Forte de son habilitation énergétique et de sa compétence aménagement, la Région constitue un acteur cardinal de la stratégie territoriale face au réchauffement climatique. Ludovic OSMAR, Chargé de mission Énergies à la Direction de l’Environnement et du Cadre de Vie a exposé la politique régionale en la matière.
Après avoir fait le double constat de l’augmentation de la consommation d’électricité (la climatisation représente près de 33 % des dépenses énergétiques) sur la période 2000/2011 et de la dépendance encore forte aux énergies fossiles, M.OSMAR nous a présenté leur outil stratégique majeur : le PPE.
Le plan pluriannuel de l’énergie, se propose ainsi de toiletter, et à terme de suppléer le document qui faisait jusque là autorité en la matière : le PRERURE.

Le multimédia représentant à lui seul 13 % de nos consommations énergétiques, M.Fabrice MORVAN, chef du service désenclavement numérique à la Région Guadeloupe était également des nôtres à cette table ronde. Il s’est illustré par une pondération appuyée des fantasmes autour de la Ville connectée comme vecteur de la transition écologique.
S’il a reconnu les possibles apports du numérique à la lutte contre le réchauffement climatique il aura surtout mis l’accent sur la nécessité préalable de modifier nos comportements dans notre utilisation des différents outils multimédias.

Après les échelons macro des politiques nationales et régionales, le maire de la ville la plus nantie en matière de ressources d’énergie renouvelables nous a fait l’honneur de venir présenter sa stratégie communale.
M. Thierry ABELLI s’est ainsi employé à nous décliner les différents axes du développement territorial de la commune de Bouillante autour du renforcement de l’attractivité du territoire, le développement de l’emploi, le maintien d’une fiscalité attrayante et bien sûr l’exploitation de la manne géothermique.
Avec une production géothermique représentant 6% de la consommation finale d’énergie la ville de Bouillante est devenu officiellement en 2015 un « territoire à énergie positive pour la croissance verte ». L’avenir est désormais à l’amélioration des équipements, la diversification des énergies renouvelables, ou encore la mise en œuvre de projets s’inscrivant dans la mobilité durable.
C’est ainsi que s’est conclue cette séquence stratégie introduisant l’exposé ô combien attendu des frères Henry et Yvon JOSEPH.

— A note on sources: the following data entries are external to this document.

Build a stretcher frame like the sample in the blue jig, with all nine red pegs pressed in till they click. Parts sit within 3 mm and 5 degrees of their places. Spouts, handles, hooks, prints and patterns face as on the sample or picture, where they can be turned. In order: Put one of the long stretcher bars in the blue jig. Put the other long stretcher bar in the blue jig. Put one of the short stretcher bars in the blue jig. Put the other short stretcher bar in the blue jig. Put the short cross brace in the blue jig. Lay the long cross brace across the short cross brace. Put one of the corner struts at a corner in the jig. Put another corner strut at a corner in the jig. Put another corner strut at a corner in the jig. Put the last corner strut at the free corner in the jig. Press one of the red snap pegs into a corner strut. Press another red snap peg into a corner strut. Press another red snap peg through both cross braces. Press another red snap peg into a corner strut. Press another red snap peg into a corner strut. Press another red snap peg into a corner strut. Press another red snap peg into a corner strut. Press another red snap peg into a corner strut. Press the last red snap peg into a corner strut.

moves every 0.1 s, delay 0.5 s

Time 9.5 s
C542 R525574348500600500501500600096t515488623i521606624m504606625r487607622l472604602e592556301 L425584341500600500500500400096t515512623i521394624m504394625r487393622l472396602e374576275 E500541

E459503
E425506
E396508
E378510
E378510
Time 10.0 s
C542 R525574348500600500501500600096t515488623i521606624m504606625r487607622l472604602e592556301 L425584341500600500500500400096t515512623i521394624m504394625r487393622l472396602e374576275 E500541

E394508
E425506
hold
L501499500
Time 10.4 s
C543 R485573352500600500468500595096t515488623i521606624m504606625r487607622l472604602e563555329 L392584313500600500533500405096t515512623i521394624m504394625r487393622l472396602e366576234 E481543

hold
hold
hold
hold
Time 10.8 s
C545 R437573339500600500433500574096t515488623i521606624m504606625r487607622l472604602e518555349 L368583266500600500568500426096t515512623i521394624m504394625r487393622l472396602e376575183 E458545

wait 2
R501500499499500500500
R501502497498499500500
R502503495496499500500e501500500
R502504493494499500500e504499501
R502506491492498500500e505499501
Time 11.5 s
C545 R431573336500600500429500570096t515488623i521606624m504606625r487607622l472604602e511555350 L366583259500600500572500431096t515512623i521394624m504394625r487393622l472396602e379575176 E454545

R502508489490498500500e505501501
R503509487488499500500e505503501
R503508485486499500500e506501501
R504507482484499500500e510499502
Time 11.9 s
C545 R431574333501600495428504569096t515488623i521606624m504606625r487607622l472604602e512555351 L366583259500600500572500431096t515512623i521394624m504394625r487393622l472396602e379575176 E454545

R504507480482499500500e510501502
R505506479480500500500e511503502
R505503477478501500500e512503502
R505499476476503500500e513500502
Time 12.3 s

Guadeloupe, archipel post-carbone : une nécessité, une ambition... et des solutions citoyennes ?!

L’intervention du Docteur Henry JOSEPH est partie du constat de l’essoufflement et des conséquences en cascade que génère le modèle économique basé sur la pétrochimie.
Outre la dimension humaine et géopolitique, ce modèle est un non-sens physique en ce que la minéralisation rompt la chaîne logique qui crée et maintient la vie : celle du bon sens, celle de la Nature.

Fort de ce constat, Henry JOSEPH invite les acteurs de l’édification de la société guadeloupéenne à se former et à repenser leurs schémas afin de s’inscrire dans un modèle faisant la part belle à la BIODIVERSITÉ, la TRADITION et l’INNOVATION.

Dans nos pratiques urbaines, ces préceptes se concrétisent par la promotion du jardin créole afin de tendre vers l’ autosuffisance alimentaire à l’instar de ces concepts de « ville nourricière » que l’on retrouve tant à Cuba qu’en Suisse en passant par l’Ile Maurice.
Outre l’adoption du principe de devenir tous « locavores », l’on pense également, grâce aux conséquences de la mise en œuvre de ce nouveau modèle tant sur la qualité de l’air que celle de l’eau au principe de la ville qui respire, celle ou l’on se plaît à vivre ; objet in fine de nos missions d’élus et de professionnels de l’aménagement.

Quant à la question économique, les apports de l’agroforesterie et l’agro-écologie tant dans la filière alimentaire que dans la pharmacopée, la cosmétique ou encore le textile semblent augurer d’appréciables sources de créations d’emploi. Pour nos économies exsangues marquées par la prédominance du tertiaire et une certaine dépendance aux « perfusions », ce coup de semonce vert, répondant aux canons de l’économie circulaire, s’apparente à une belle opportunité.

Dans l’exercice urbain, un outil peut permettre de répondre à la question de l’atténuation tout en s’inscrivant dans le discours du Dr Henry JOSEPH : celui de la culture en pots.
Développé par Yvon JOSEPH, il s’agit d’un principe agronomique favorisant la maitrise des espaces restreints (terrasse, balcon, petite surface) tout en estompant la minéralisation de l’ urbs des différentes communes de la Guadeloupe.
Il permet également une maîtrise accrue, via notamment le stress hydrique, de la productivité des plantes.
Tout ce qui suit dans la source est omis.